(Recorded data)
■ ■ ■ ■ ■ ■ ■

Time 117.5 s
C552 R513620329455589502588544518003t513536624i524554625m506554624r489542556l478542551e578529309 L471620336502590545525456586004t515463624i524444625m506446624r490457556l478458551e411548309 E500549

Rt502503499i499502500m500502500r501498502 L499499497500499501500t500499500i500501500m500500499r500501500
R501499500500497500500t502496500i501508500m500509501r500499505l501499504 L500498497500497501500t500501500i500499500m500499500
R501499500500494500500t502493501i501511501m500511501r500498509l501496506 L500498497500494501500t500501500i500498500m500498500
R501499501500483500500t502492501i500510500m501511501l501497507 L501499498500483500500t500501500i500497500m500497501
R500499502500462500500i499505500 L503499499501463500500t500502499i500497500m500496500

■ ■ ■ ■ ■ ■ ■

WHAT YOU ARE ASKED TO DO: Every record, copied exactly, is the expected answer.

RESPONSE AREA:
Time 117.5 s
C552 R513620329455589502588544518003t513536624i524554625m506554624r489542556l478542551e578529309 L471620336502590545525456586004t515463624i524444625m506446624r490457556l478458551e411548309 E500549

Rt502503499i499502500m500502500r501498502 L499499497500499501500t500499500i500501500m500500499r500501500
R501499500500497500500t502496500i501508500m500509501r500499505l501499504 L500498497500497501500t500501500i500499500m500499500
R501499500500494500500t502493501i501511501m500511501r500498509l501496506 L500498497500494501500t500501500i500498500m500498500
R501499501500483500500t502492501i500510500m501511501l501497507 L501499498500483500500t500501500i500497500m500497501
R500499502500462500500i499505500 L503499499501463500500t500502499i500497500m500496500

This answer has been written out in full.